Although the hypofractionation schedule for prostate cancer appears more attractive than conventional fractionation, the experience of using hypofractionation with total equivalent doses of 78–80 Gy has been limited.

These limited data are from a randomized Phase III trial comparing a conventional fractionation regimen of 80 Gy given in 2-Gy fractions with a hypofractionation regimen of 62 Gy given in 20 fractions of 3.1 Gy/d [7], a nonrandomized study of hypofractionation vs. conventional fractionation delivered using 3D conformal radiotherapy technique [8], and a few other Phase I-II reports using image guide radiotherapy (IGRT) or intensity-modulated radiotherapy (IMRT) [911].

In order to compare two-fractionation regimens of radiotherapy in prostate cancer patients, we compared a high dose hypofractionation schedule (69 Gy/ 23 fractions) with conventional fractionation (78 Gy/39 fractions). This report summarizes the acute genitourinary and gastrointestinal side effects for all patients included in our prospective nonrandomized study, comparing conventional or hypofractionated RT.

Material and methods

It is a prospective study conducted after the approval of the institutional review board. The study population consisted of 217 patients with localized prostate cancer, who were treated between November 2009 and January 2011, with patients selected into two arms.

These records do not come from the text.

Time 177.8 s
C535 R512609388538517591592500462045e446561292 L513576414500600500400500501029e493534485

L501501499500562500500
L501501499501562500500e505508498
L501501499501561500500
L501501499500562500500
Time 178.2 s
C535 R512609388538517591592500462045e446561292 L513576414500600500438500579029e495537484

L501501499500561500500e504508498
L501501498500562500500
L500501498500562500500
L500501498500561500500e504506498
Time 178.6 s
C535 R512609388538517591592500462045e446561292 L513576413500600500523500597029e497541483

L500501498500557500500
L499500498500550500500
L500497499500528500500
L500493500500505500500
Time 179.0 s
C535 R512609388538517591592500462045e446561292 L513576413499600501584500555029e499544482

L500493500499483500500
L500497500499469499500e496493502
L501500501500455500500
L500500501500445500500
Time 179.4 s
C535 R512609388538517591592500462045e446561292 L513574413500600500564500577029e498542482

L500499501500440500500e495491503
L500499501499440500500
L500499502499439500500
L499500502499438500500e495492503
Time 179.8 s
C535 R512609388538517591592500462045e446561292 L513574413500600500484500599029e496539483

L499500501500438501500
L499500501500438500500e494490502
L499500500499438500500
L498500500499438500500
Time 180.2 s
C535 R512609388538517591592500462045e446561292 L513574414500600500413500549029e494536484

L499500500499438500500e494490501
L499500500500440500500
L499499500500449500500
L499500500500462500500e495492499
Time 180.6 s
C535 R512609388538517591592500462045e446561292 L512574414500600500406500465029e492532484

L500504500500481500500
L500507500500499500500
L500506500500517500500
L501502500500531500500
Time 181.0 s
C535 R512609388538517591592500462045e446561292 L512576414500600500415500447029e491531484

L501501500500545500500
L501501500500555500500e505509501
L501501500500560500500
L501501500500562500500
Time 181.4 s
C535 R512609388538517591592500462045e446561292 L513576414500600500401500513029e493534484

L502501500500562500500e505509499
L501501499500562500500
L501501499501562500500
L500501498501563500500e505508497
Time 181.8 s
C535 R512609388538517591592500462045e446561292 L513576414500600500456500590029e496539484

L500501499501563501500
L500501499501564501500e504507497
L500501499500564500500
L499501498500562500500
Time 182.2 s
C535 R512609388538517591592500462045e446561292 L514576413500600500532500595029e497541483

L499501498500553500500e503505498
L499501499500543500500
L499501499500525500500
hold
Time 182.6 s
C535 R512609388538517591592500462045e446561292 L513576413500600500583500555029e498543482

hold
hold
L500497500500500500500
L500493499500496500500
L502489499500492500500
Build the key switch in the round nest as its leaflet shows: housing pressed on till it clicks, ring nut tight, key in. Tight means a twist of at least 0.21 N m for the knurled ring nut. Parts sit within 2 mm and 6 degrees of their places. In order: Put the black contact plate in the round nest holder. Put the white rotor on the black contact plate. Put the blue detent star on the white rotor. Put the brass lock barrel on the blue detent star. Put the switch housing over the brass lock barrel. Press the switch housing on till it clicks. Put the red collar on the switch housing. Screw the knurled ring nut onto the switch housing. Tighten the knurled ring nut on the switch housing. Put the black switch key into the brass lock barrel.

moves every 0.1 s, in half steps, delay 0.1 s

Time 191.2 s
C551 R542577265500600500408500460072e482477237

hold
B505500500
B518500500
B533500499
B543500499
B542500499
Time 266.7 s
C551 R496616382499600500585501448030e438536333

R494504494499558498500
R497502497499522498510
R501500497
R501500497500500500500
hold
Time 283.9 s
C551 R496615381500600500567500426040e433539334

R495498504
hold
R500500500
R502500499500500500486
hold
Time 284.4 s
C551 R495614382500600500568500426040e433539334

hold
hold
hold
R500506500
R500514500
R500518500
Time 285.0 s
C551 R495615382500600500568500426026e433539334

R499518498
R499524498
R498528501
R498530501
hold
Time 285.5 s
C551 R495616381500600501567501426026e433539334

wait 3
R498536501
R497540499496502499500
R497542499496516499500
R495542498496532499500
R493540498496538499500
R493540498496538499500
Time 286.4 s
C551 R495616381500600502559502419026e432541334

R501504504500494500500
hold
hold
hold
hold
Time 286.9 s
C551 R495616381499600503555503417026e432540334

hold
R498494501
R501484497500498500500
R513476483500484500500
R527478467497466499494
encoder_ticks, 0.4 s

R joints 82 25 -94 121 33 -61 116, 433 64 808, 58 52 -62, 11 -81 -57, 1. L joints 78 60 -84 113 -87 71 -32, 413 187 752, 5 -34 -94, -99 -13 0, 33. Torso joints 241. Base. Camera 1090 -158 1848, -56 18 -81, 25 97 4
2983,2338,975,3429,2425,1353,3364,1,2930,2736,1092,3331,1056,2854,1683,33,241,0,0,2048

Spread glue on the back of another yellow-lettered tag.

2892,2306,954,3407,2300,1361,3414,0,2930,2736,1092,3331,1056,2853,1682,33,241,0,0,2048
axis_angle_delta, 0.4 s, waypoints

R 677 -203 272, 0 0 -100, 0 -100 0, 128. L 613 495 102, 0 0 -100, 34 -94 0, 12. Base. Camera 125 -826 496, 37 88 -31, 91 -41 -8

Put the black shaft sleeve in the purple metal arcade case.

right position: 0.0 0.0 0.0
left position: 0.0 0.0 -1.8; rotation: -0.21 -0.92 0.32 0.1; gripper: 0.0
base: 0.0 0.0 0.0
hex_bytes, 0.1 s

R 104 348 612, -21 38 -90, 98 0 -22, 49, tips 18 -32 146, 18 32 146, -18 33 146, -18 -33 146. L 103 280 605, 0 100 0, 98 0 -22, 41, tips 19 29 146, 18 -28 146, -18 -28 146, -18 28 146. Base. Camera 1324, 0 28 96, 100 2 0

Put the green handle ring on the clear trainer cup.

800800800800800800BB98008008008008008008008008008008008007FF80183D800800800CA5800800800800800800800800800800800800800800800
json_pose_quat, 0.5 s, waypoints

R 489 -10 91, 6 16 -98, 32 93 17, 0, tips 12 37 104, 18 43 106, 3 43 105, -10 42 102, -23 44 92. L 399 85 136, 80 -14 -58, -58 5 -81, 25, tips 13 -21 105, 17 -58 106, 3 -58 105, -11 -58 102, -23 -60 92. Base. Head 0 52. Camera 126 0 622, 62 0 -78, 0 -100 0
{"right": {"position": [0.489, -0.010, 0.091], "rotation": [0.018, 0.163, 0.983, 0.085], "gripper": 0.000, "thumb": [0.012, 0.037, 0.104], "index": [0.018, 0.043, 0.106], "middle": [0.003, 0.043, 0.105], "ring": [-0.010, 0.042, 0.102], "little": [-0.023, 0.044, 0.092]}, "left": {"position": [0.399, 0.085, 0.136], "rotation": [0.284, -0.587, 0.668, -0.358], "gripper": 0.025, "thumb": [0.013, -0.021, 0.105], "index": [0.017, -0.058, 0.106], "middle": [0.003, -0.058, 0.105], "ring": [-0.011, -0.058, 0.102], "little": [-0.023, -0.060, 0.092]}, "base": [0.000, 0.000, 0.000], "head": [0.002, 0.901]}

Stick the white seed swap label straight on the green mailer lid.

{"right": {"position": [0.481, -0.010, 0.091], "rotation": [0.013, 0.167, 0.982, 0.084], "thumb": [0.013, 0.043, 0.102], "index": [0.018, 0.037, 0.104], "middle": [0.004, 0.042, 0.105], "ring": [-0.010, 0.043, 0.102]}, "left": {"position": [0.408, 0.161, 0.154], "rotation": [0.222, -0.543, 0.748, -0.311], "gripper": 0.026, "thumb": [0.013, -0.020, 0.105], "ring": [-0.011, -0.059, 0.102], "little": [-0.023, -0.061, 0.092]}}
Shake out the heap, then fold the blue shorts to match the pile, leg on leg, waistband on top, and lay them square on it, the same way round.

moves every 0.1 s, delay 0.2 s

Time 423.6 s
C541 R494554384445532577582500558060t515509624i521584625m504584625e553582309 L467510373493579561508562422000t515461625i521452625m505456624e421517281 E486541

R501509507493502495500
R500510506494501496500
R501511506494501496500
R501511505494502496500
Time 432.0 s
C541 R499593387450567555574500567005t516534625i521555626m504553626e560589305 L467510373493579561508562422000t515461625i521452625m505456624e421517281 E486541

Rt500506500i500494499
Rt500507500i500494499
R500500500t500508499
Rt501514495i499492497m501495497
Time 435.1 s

Patients in C-Arm received conventional radiotherapy and those in H-Arm received hypofractionated radiotherapy, both treatments with conformal technique.

Evaluation

The pretreatment evaluation consisted of a full history, with special emphasis on pretreatment urinary and rectal symptoms, and a physical examination. The prognostic groups were defined as follows: low risk, Stage T1-T2a, Gleason score <7, and initial prostate-specific antigen (iPSA) level <10 ng/mL; intermediate risk, Stage T1-T2b, Gleason score <7, and iPSA level of 10–19.9 ng/mL or Stage T1-T2b, Gleason score 7, and iPSA <20 ng/mL; and high risk, Stage T3, Gleason score 8–10, or iPSA >20 ng/mL. Patients with metastases were excluded this trial.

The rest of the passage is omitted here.